しかし、矯正治療で犬歯を正しい位置に移動させると、これまで引っ張られていた皮膚が元の状態に戻ることで、ほうれい線の影がよりはっきりと見えるようになることがあります。
抜歯して矯正治療をした場合
歯を並べるスペースが足りない場合、抜歯をしてスペースを作ってから矯正治療を行うことがあります。以前、コラムでも解説しましたが、これを便宜抜歯(べんぎばっし)といいます。
便宜抜歯を行うと、抜歯によって空いたスペースを埋めるため、前歯が内側に移動することがあり、内側から皮膚を支える力が弱まるので、皮膚がたるんで、ほうれい線が濃く見えることがあります。
矯正治療でほうれい線が薄くなるケース
ここまで、矯正治療によってほうれい線が濃くなるケースをご紹介してきました。
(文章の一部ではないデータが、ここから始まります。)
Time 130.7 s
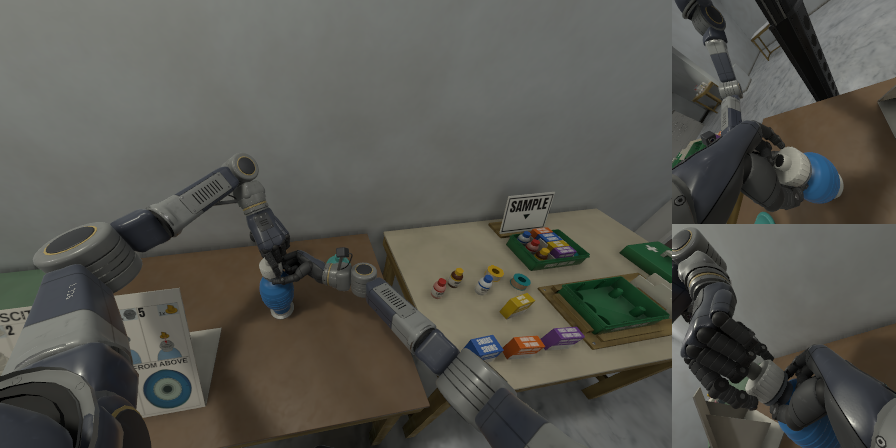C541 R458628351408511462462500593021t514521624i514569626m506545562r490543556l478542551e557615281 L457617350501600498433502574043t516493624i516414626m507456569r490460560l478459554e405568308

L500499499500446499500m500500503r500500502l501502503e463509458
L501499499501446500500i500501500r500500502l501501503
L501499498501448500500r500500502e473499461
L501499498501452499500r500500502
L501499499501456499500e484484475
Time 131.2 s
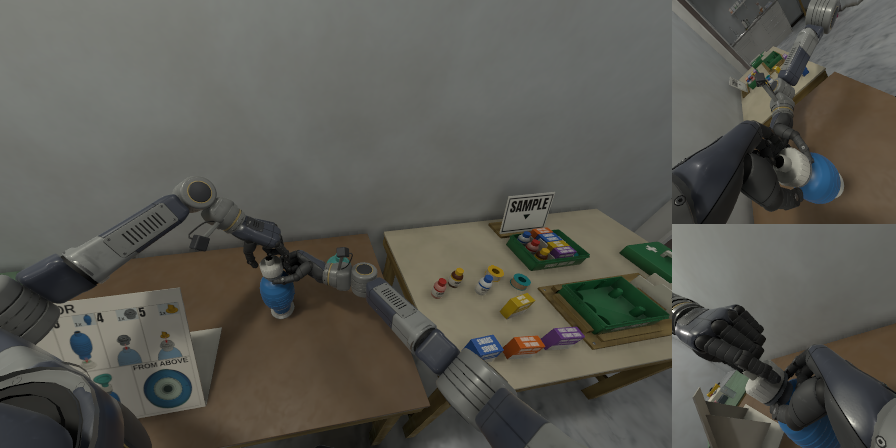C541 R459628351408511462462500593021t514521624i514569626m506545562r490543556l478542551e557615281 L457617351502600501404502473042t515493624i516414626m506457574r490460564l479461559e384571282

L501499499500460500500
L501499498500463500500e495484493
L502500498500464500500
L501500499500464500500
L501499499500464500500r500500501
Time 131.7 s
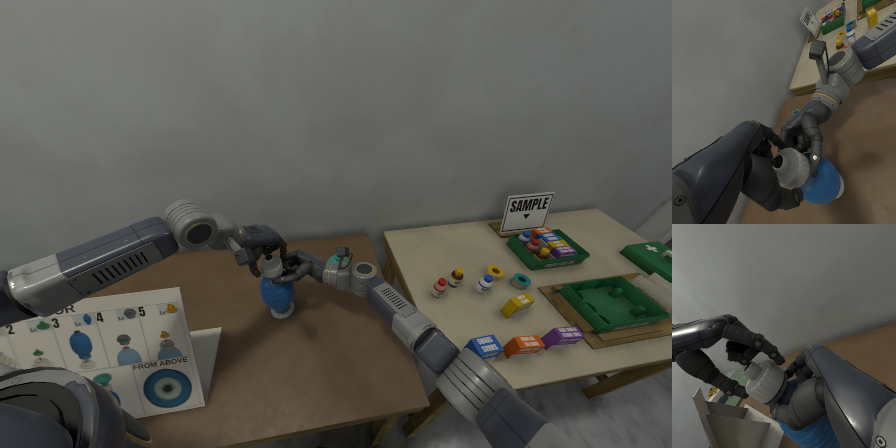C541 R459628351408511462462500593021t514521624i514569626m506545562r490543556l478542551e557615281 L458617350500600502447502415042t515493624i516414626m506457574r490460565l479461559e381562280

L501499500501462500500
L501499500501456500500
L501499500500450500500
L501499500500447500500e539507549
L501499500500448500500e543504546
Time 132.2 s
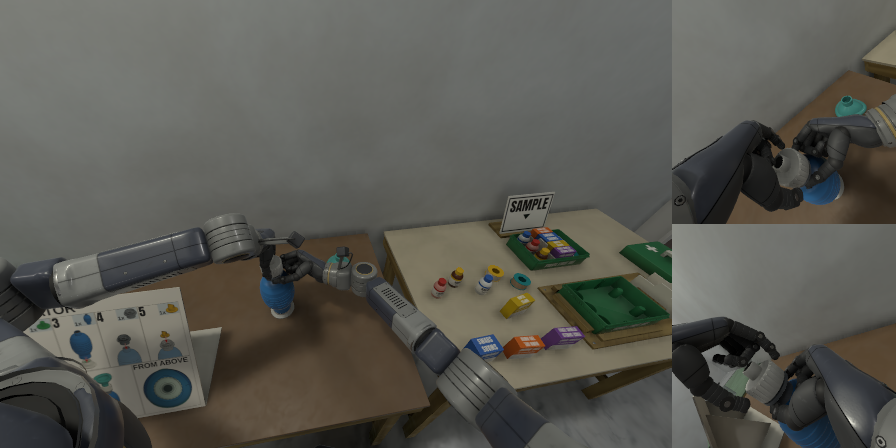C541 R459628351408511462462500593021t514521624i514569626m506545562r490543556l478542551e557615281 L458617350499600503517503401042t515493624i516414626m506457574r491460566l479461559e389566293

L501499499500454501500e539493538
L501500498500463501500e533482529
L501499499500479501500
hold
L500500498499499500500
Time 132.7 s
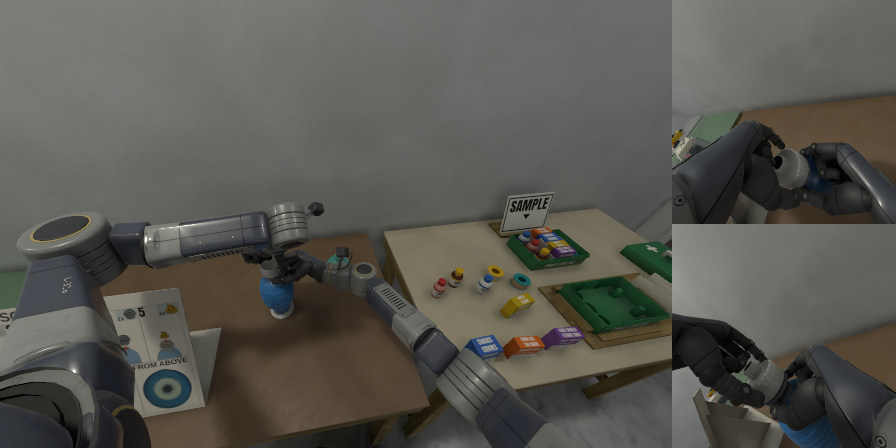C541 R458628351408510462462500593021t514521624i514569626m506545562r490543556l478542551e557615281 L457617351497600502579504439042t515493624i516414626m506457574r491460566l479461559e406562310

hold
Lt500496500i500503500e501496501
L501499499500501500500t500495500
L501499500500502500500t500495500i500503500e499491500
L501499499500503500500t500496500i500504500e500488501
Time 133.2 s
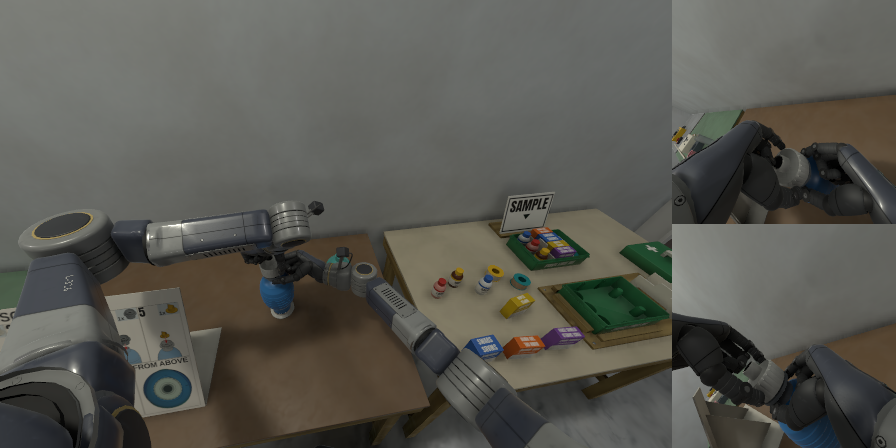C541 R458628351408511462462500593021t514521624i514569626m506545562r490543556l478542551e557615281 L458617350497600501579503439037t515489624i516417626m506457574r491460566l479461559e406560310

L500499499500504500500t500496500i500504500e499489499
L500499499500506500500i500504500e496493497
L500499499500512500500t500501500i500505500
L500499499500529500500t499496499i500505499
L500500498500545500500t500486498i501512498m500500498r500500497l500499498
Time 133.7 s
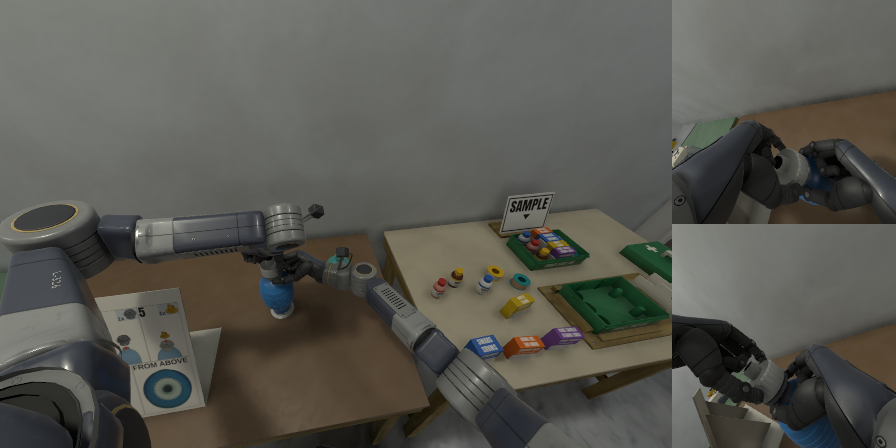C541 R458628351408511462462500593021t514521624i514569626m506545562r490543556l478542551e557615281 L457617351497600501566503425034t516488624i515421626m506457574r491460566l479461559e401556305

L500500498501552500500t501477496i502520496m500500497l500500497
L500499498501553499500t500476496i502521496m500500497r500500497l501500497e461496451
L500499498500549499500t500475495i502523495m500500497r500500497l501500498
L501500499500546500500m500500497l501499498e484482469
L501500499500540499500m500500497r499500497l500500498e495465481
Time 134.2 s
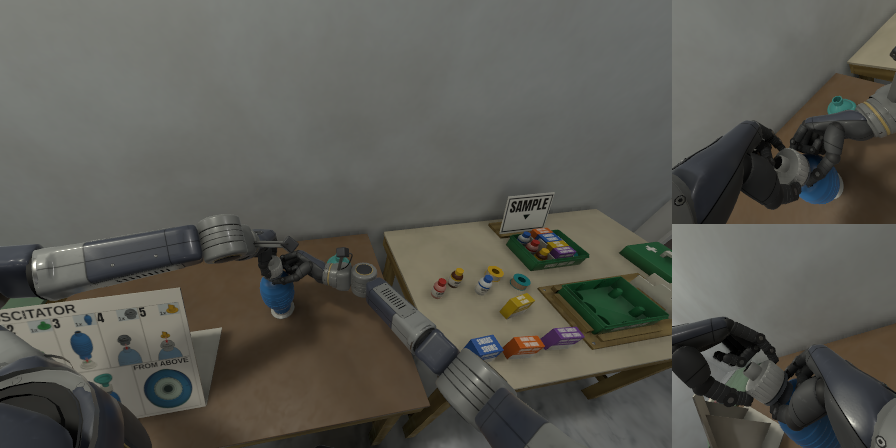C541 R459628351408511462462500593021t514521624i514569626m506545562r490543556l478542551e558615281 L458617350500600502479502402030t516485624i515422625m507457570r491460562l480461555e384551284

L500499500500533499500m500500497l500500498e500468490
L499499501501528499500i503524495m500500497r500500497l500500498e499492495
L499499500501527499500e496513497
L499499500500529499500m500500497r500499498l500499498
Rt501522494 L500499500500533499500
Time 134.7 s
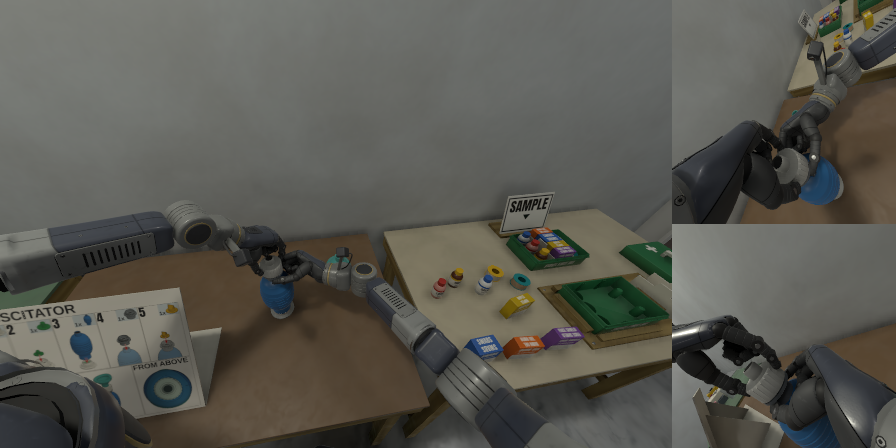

矯正治療によってほうれい線が悪化してしまうのでは?…と心配に思う方もいらっしゃるかもしれません。
しかし、歯並びの改善によって、ほうれい線が薄くなるケースもあるのです。
噛み合わせの改善による効果
矯正治療によって歯並びが改善されると、噛み合わせも良くなります。 噛み合わせが良くなると、食事の際に左右の筋肉を均等に使うことができるようにもなってきます。
すると、それが表情筋をバランス良く鍛えることにつながり、結果としてほうれい線が薄くなる効果も期待できます。 特に、以前は片側だけで噛んでいた方は実感しやすいはずです。
笑顔が増えることによる効果
矯正治療を考えている方からは、「歯並びが悪いことがコンプレックスで、人前でなかなか笑えない」「笑う時はつい口元を隠してしまう」という声も多く頂戴します。
このような方が矯正治療で歯並びが良くなると、笑顔に自信が持てて、口を開けてしっかり笑えるようになります。
笑顔を作る動作は、表情筋を積極的に動かす行為です。 表情筋が鍛えられることで、顔の筋肉の衰えを防げるようになると、ほうれい線の予防や改善にもつながっていきます。
ほうれい線を目立ちにくくするために
矯正後、ほうれい線を目立ちにくくするためには、治療前後のケアが大切です。 ここでは、ほうれい線が気になる方が、矯正治療を受ける場合のポイントをご紹介します
事前に歯科医院で相談
矯正治療によって、ほうれい線が濃くなる場合もあれば薄くなる場合もあります。 元の歯並びや治療方法によって、術後の表情は変化するため、治療を受ける前に担当の歯科医師と十分に相談することが重要です。
ほうれい線が気になる場合は、その点をしっかり伝え、治療計画について丁寧に説明してもらいましょう。
左右均等に噛む
矯正治療中は、人によっては痛みが出ることから、柔らかい食べ物だけを食べるようになったり、片側だけで噛む癖がついたりすることがあります。
このような癖は、顔の筋肉のバランスを崩してしまい、ほうれい線を目立ちやすくしてしまうため、注意が必要です。 なるべく治療中も意識的に左右均等に噛むように心がけましょう。
表情筋を鍛える
たくさん笑ったり、話す時に口の筋肉を使うことを意識するだけで表情筋は鍛えられます。また、舌を唇側の歯ぐきに沿わせて舌を回す「舌回し体操」なども効果的です。
歯磨きなどのついでに行うことで無理なく続けられます。 そのほか、顔ヨガなども効果的ですので、自分の生活スタイルに合った方法を見つけてみましょう。
気になることはきちんと伝え、納得できる矯正治療を
矯正治療で歯並びが良くなっても、ほうれい線が目立つようになると、残念な気持ちにもなってしまいかねません。
今回お伝えしたように、元々の歯並びや治療法によっては、ほうれい線が目立ちやすくなることもありますので、事前にそのリスクについてしっかりと相談し、納得したうえで治療を開始しましょう。
もちろん町田歯科・矯正歯科では、矯正専門医による患者さん一人一人との綿密なカウンセリングを大切にしておりますので、気になることは、何でもお気軽におっしゃってください。
また、表情筋を鍛えたり、お肌のケアをしっかりすることで、ほうれい線は目立ちにくくなります。日々のセルフケアも併せて意識してみてくださいね。